Eventually, maybe even after months, she'll be curious to venture out. Let her do so in short intervals, with her venturing into the other cats' area, but keep your room as the safe zone while she's in it. Perhaps during her outings, when she isn't in the room, let the other cats poke around, and hopefully the room ceases to become a source of curiosity for them. Eventually you could leave the door open, and she could come and go as she pleases but always retreat to that room. They're going to have to establish their hierarchies in the common areas, though, and howl and whatnot, but make sure to get her out of there if the situation escalates.

I have no idea what to do about the crazy bastard cat. I'm not very supportive of squirt gunning or newspaper swatting, but it sounds like those are your only options when he berserks at your door (with his owner's support, obviously, and preferably intervention). With him living there, and her so skittish, it's possible your cat just could never be able leave your room (if he's just going to confront her in the common areas) and you have to consider that option seriously.
posted by Sayuri. at 1:23 PM on July 6, 2012

Response by poster: It's definitely not playing. One of the other cats will do it to play, but this guy hisses and screams and savagely beats against the door and underneath it.

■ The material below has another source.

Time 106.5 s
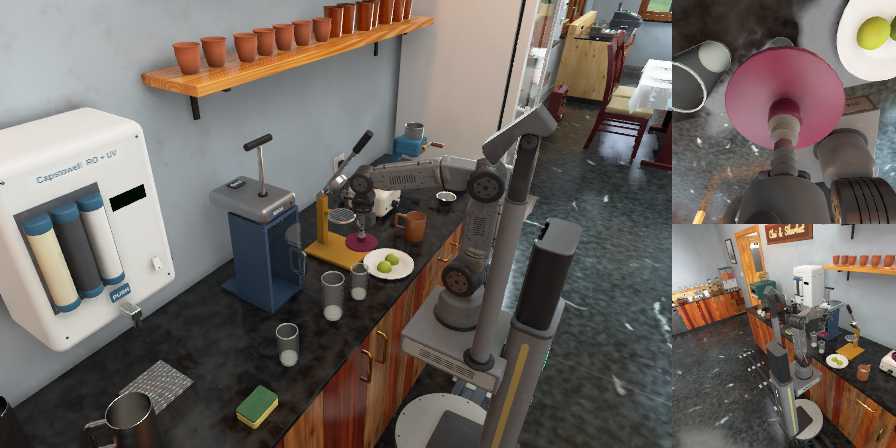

I'll keep her hidden away in here, then. When I go to the bathroom or I brush my teeth or something, I'll leave the door open and then she'll come to the edge and look around. She usually doesn't step across the threshold though. So that's progress, since for the first week she hid under the bed and wouldn't come out at all. Had to put her food under there just to get her to eat.

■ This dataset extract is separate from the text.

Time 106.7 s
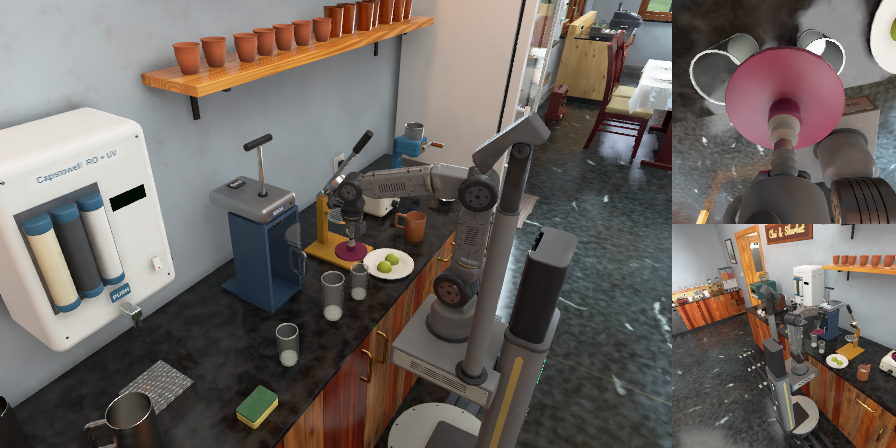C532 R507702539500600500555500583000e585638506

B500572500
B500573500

One thing though: The lease here is up in October, at which point we'll be moving. What do I do then?
posted by Modica at 1:48 PM on July 6, 2012

Are you moving with the whole menagerie? I'm going to assume so...

Basically the easiest thing for everyone is for your cat to live in your room for a week or so, the other cats live in their own space for a week or so, and then start letting them out, first individually, and then all at once, into the common areas. That will actually be easier for everyone, because they can more equitably negotiate turf. You'll probably have to go through the whole acclimatization again, though, because cats are sort of dumb.
posted by restless_nomad at 2:01 PM on July 6, 2012

It might actually be easier when you all move, because no cats will have established territories. I've heard many stories from friends about introducing a cat which didn't get along with the old cat, until they moved and the cats acclimated to a new place together. You'll have to keep her in your room in the new place and do the whole process over again, but I bet it'll be shorter because she'll be used to the other cats.
That's great she's doing better. Keep leaving the door open when no other cats are investigating, until she feels like venturing out. Good luck! Everything will work out eventually.